Jeffery Strich, M.D.        

Behind the Mask Interview

October 15, 2020


Barr: Good afternoon. I’m Gabrielle Barr of the Office of NIH History and Stetten Museum.  It’s October 15, 2020 and I have the opportunity to talk to Dr. Jeffrey Strich. Dr. Strich is a staff clinician at the Critical Care Medicine Department at NIH’s Clinical Center. Thank you very much for being with us. We have several questions because you have been very, very involved in a lot of COVID-19 research and care and very interesting experiences. Our first question is: Can you elaborate about your study that appeared in Lancet Infectious Diseases that looks at the mounting need to develop new antibiotics to treat drug resistant infections and discuss how your research has affected the way physicians across the country have approached caring for coronavirus cases.
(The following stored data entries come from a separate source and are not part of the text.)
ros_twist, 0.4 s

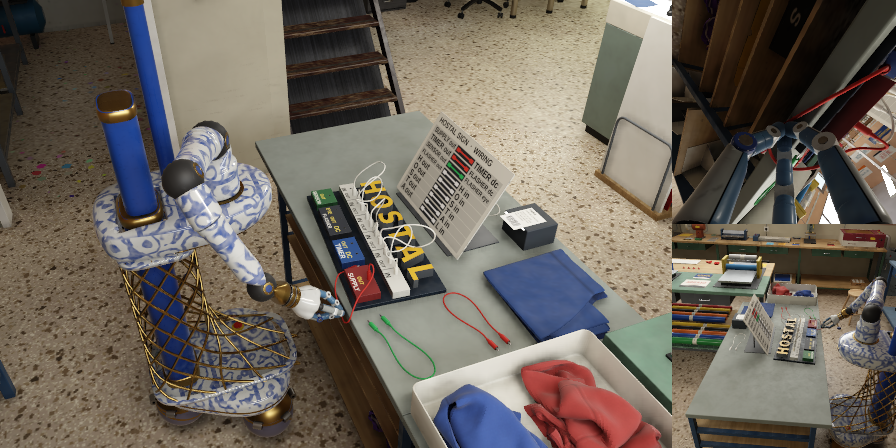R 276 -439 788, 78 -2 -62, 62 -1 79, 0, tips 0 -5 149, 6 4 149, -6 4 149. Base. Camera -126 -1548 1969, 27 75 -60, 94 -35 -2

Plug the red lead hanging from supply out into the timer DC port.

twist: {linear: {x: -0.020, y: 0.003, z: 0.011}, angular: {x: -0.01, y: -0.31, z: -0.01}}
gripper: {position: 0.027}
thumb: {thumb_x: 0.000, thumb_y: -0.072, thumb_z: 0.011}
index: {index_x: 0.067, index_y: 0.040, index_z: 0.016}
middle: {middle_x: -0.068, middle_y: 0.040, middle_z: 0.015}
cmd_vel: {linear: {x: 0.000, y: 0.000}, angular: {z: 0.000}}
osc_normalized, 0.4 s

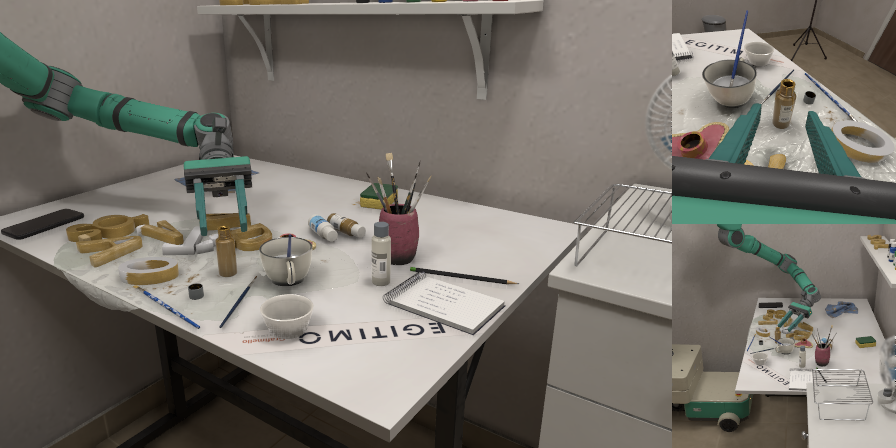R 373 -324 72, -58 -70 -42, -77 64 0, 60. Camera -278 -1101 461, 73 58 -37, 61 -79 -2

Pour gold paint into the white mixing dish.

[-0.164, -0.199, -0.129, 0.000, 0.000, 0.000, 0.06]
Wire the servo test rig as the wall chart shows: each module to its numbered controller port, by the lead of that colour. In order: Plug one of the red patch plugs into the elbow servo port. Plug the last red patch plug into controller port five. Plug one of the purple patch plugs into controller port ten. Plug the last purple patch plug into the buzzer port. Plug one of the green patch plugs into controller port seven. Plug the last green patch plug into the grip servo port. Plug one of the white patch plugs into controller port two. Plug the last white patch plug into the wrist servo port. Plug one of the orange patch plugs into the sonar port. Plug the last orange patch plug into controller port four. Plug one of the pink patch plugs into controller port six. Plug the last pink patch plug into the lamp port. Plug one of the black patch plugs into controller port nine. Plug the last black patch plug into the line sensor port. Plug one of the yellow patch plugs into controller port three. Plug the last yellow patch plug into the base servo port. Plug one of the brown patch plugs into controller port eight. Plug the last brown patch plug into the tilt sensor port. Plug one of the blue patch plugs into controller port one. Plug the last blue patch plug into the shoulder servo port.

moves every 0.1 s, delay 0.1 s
Strich: Yes. And first of all, thank you for the opportunity to speak with you today. Prior to COVID-19 my interest evolved around the treatment, epidemiology, and development of new antibiotics for highly resistant gram-negative infections. We were working on a study to evaluate what the market size looked like for future antibiotics. One big problem in the space of antibiotics is that there’s a significant number of patients who die each year from antibiotic resistant infections and the antibiotics development space is lagging behind in its abilities to develop new antibiotics for the future.
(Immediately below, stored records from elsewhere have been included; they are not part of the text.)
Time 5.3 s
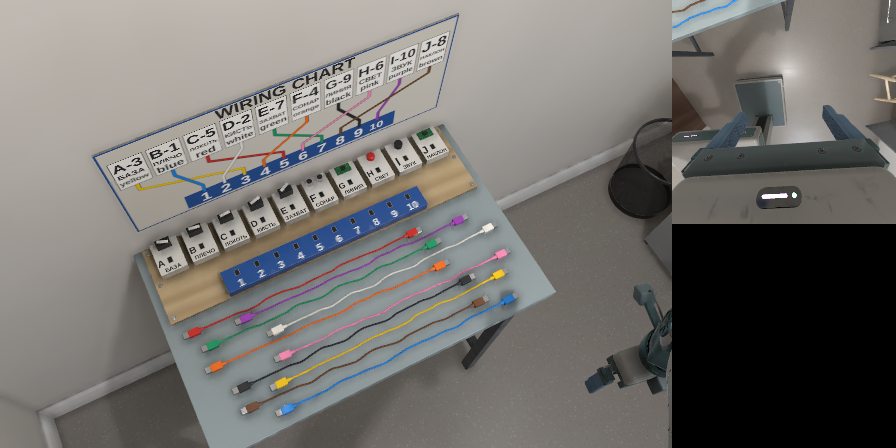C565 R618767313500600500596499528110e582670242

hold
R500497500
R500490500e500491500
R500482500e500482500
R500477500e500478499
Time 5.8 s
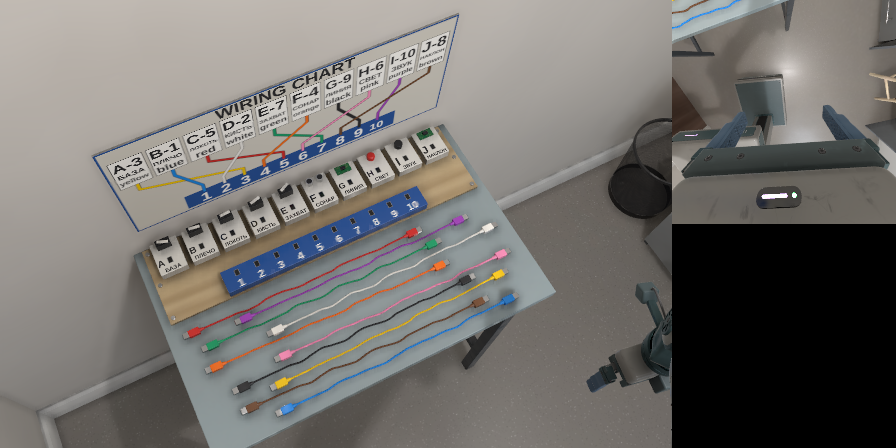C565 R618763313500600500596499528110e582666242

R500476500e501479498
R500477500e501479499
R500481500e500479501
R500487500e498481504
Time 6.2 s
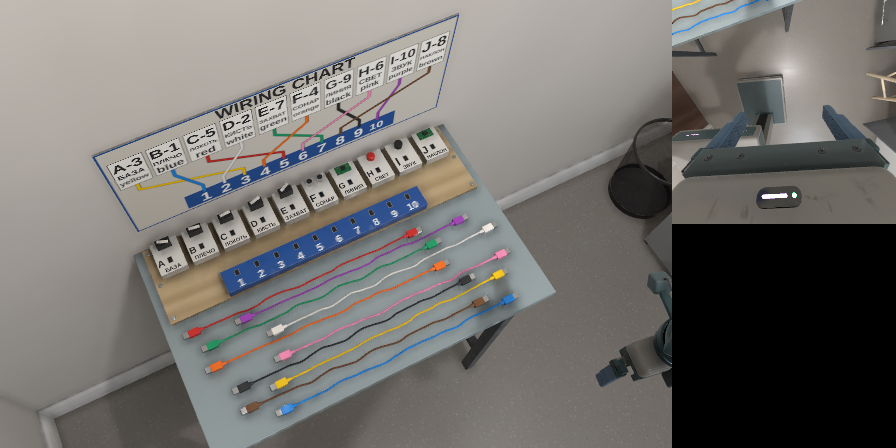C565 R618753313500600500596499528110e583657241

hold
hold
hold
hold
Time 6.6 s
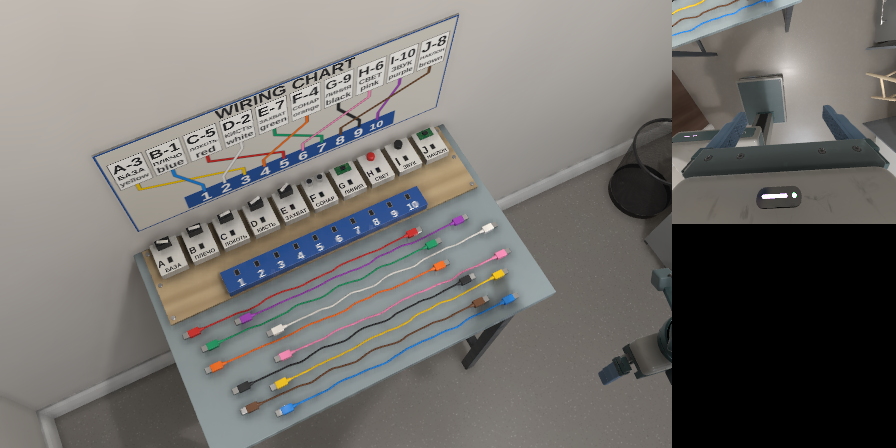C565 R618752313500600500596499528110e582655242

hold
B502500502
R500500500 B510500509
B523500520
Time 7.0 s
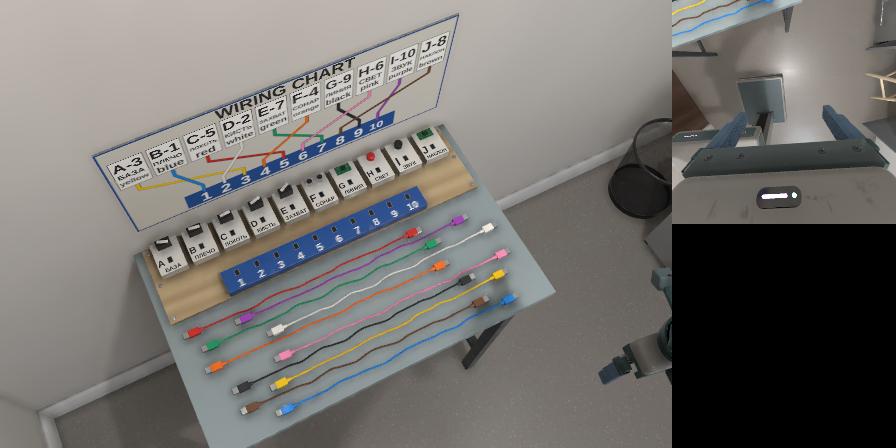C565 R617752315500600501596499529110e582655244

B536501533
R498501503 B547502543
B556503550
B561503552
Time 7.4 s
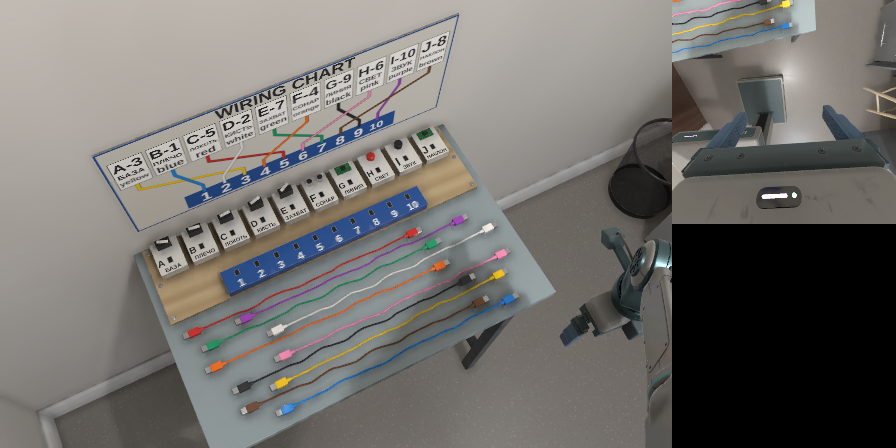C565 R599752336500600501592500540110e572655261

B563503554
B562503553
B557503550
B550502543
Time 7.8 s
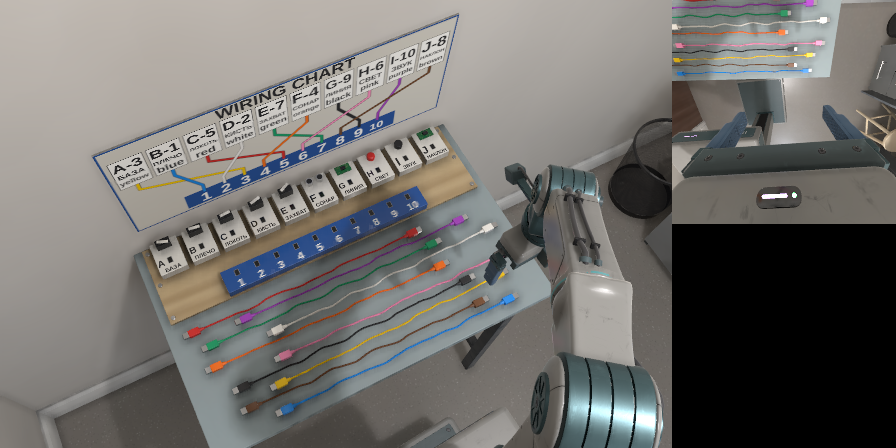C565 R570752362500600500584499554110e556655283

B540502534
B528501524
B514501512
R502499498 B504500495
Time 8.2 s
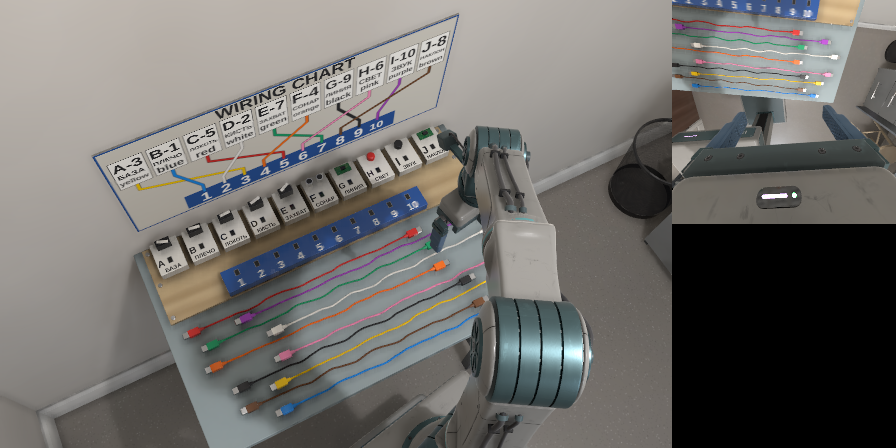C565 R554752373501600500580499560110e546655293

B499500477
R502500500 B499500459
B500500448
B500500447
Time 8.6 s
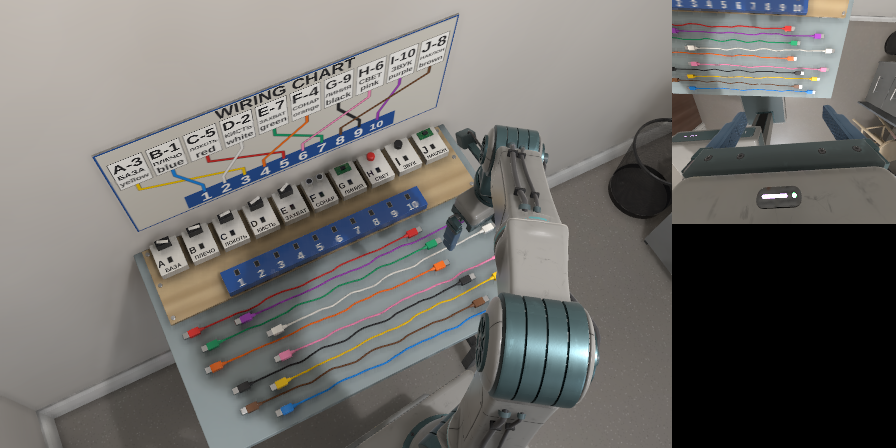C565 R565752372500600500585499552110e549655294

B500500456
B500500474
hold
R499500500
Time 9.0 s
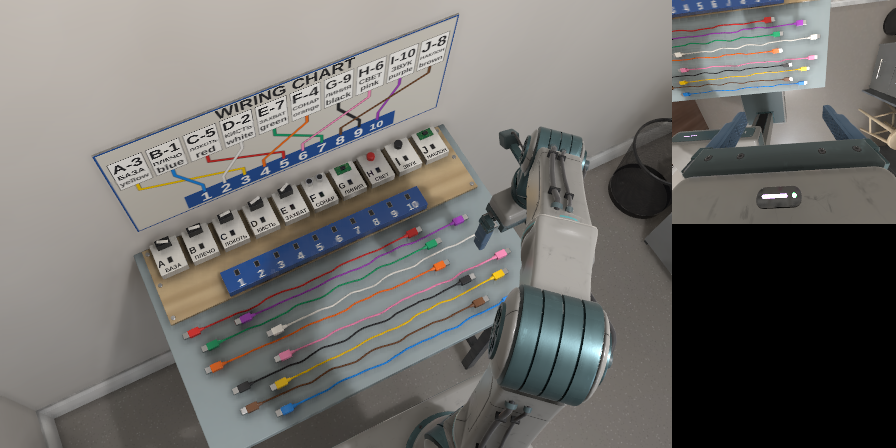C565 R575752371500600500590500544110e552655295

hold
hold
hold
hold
The goal of that study you’re referring to was to evaluate how many treatment opportunities there are for patients who have highly resistant gram-negative infections and to quantify that as it relates to development of new antibiotics. What we found was that overall there’s a low number of antibiotic resistant infections out there which is part of the reason why antibiotic and pharmaceutical companies aren’t particularly interested in developing new antibiotics because there is not a strong market for their future use down the road. What we concluded from this study again is that the market size is small.

I think that one of the take-home messages between what’s going on right now with COVID-19 and the realm of antibiotic development is really one of preparedness—national security—being ready for future infections. If we do not continue to develop new antibiotics, there could be a time when the number of infections continues to increase and we see ourselves in a scenario [such as] we are today with ineffective therapies and rushing to do big clinical trials in the middle of a pandemic. The ACTT (Adaptive COVID-19 Treatment Trial) studies are a group of studies that intramural investigators at the NIH enrolled patients in during the initial surges of pandemic in an attempt to find effective therapies.  It’s very, very difficult. What we don’t want to do is let our antibiotic development lag behind and then be not prepared when these numbers of infections persistently increase over time.
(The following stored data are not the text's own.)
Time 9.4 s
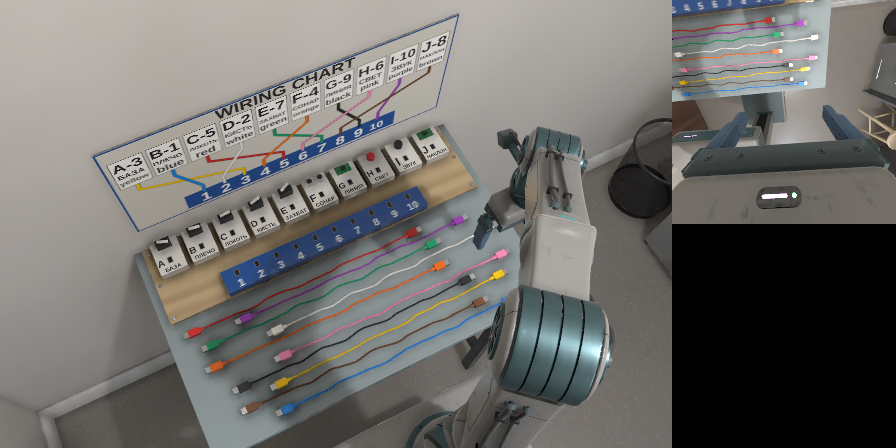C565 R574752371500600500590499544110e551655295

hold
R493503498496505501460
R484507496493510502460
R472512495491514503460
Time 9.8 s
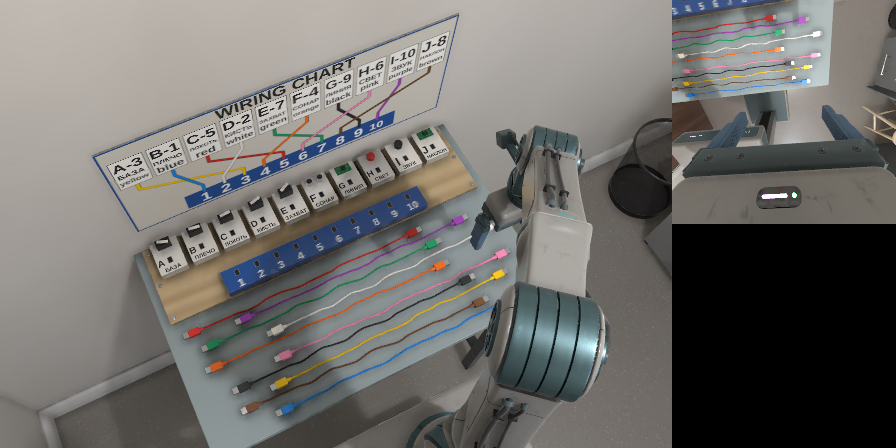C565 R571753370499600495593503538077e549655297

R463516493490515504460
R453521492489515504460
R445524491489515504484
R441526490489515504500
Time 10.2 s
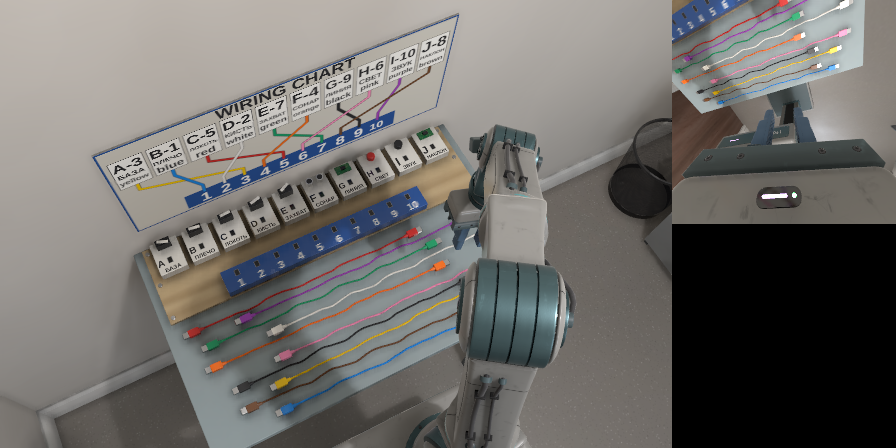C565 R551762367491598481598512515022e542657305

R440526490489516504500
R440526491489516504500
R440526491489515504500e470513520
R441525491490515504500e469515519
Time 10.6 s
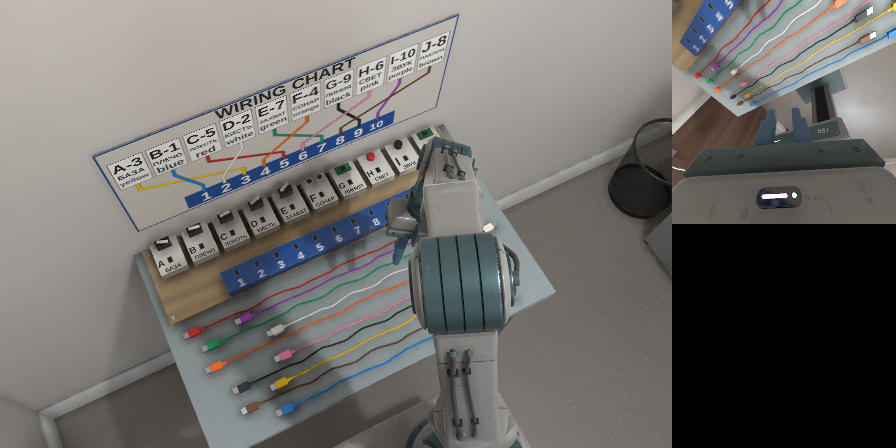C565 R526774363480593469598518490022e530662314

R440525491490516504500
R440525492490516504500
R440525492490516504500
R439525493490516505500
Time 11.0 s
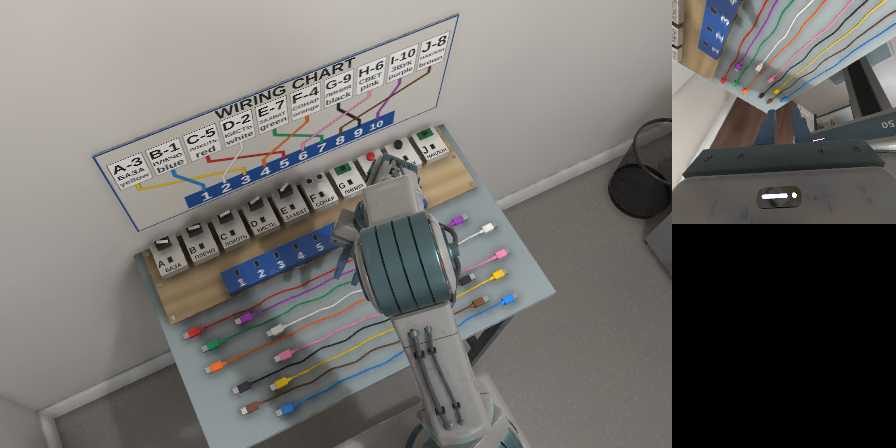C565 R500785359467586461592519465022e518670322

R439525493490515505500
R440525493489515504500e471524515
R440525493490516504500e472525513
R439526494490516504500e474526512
Barr: Definitely. Currently you’re involved in another study which is sponsored by the [National] Heart, Lung, and Blood Institute in collaboration with INOVA Health Systems that’s evaluating the safety of fostamatinib —I don’t know if I am saying that correctly—in comparison to a placebo and how to assess the disease progression in COVID-19 patients. First, can you define “fostamatinib” for those of us without a scientific background and why that is so important in treating and preventing conditions in COVID-19 patients?


Strich: That’s a great question. The drug is called fostamatinib. It’s a spleen tyrosine kinase inhibitor that we hope can dampen the immune response that patients develop that lead to some of the clinical outcomes that we see in patients with COVID-19.

Where we are today in the world of COVID-19 is we know that remdesivir, the antiviral that was studied, decreases time in the hospital from 15 to 11 days. That was studied in the ACTT-1 study but that targets the virus. In addition to the virus, what needs to be treated is the patient’s dysregulated immune response to the virus. For that right now, there’s been a large study from the UK which showed that dexamethasone, a broadly acting steroid had some ability to improve outcomes by decreasing the inflammation, but there’s concerns with just using dexamethasone in terms of side effects. Does it lead to prolonged viral shedding? It doesn’t have a targeted focused mechanism of action. Patients can often become delirious or hyperglycemic. There are all sorts of different side effects and subsequent infections that may occur with dexamethasone. So, what we’re targeting, and hoping to find with Fostamatinib, is that it is a targeted immunomodulator that can influence the host response to the infection and ultimately improve patient outcomes in that way. 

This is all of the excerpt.